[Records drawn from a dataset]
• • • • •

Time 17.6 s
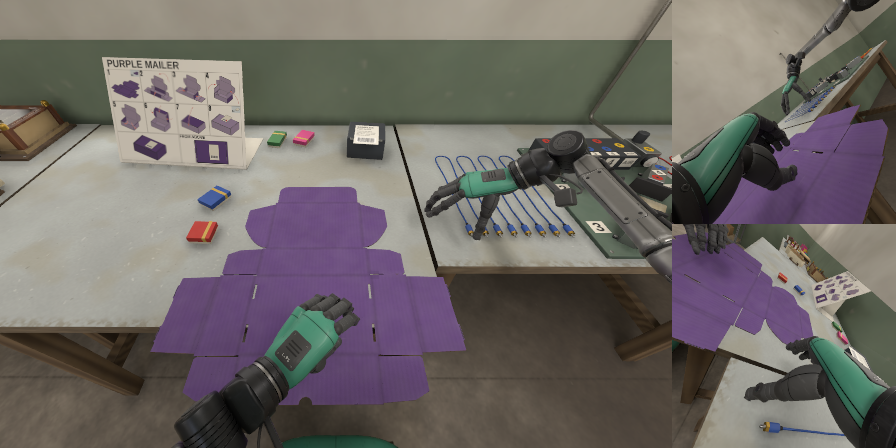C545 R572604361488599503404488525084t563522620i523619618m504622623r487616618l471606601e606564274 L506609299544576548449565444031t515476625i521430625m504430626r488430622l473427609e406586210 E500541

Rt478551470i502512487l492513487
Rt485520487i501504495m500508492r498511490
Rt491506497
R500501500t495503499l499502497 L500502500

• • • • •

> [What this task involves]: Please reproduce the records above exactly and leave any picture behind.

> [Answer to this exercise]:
Time 17.6 s
C545 R572604361488599503404488525084t563522620i523619618m504622623r487616618l471606601e606564274 L506609299544576548449565444031t515476625i521430625m504430626r488430622l473427609e406586210 E500541

Rt478551470i502512487l492513487
Rt485520487i501504495m500508492r498511490
Rt491506497
R500501500t495503499l499502497 L500502500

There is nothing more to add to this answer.